Primary Category: Literature / Fiction

Genre: Novel

Summary:

Kenan Oak returns from World War I to a small Ontario town. He is virtually unable to speak and dares not venture from his home. Adopted by a reclusive uncle at an early age, he has no immediate family but his wife, Tressa, who loves him and accepts his disability with good grace. They have been trying to have a child without success, and the glimmers of Kenan’s recovery are dauntingly few and faint. Slowly with the help of his uncle Am, he begins to go out at night for walks in the woods and skating on the ice of the lake.  

Am and his wife Maggie have a strained marriage.
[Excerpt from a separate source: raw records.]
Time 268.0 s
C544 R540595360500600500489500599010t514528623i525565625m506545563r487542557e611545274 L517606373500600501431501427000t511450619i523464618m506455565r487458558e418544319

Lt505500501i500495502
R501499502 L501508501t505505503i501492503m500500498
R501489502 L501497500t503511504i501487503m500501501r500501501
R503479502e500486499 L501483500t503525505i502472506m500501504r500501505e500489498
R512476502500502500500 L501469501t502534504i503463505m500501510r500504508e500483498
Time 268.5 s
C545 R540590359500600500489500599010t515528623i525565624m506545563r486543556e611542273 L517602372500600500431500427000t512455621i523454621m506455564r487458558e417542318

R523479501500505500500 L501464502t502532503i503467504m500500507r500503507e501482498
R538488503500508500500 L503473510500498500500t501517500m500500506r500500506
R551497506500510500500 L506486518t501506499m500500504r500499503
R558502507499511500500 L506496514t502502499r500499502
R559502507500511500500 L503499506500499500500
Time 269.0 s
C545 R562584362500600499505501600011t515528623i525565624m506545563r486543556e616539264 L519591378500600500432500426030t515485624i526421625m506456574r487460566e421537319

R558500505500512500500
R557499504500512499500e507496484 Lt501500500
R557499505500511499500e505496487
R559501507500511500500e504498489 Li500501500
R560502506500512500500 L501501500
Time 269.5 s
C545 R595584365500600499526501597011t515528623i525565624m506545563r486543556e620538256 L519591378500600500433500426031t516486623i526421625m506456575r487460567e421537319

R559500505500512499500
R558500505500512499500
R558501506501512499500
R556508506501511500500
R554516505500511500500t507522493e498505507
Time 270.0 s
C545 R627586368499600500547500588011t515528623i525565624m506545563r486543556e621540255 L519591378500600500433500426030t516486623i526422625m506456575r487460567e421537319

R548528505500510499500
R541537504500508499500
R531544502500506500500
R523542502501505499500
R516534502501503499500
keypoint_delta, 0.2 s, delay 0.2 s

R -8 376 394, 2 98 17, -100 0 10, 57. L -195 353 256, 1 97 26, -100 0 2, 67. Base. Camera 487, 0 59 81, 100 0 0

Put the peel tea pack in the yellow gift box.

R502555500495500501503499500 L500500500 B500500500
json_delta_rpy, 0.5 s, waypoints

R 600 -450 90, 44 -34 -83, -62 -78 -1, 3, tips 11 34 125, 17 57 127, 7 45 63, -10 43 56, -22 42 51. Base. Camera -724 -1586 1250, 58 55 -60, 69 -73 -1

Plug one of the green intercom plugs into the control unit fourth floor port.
She loves to sing and once aspired to a career in music, but instead she opted for Am and a farm—although now they live in town. Lukas, a gifted new musician arrives to direct the choir; he is a postwar immigrant from an unnamed European country, possibly Germany. He notices her talent and encourages her to sing solo at the upcoming New Year’s concert. Unused to the attention, she is captivated by him, his mystique, his appreciation of her, and the return of joy through song. They have an affair, which is discovered by Am.  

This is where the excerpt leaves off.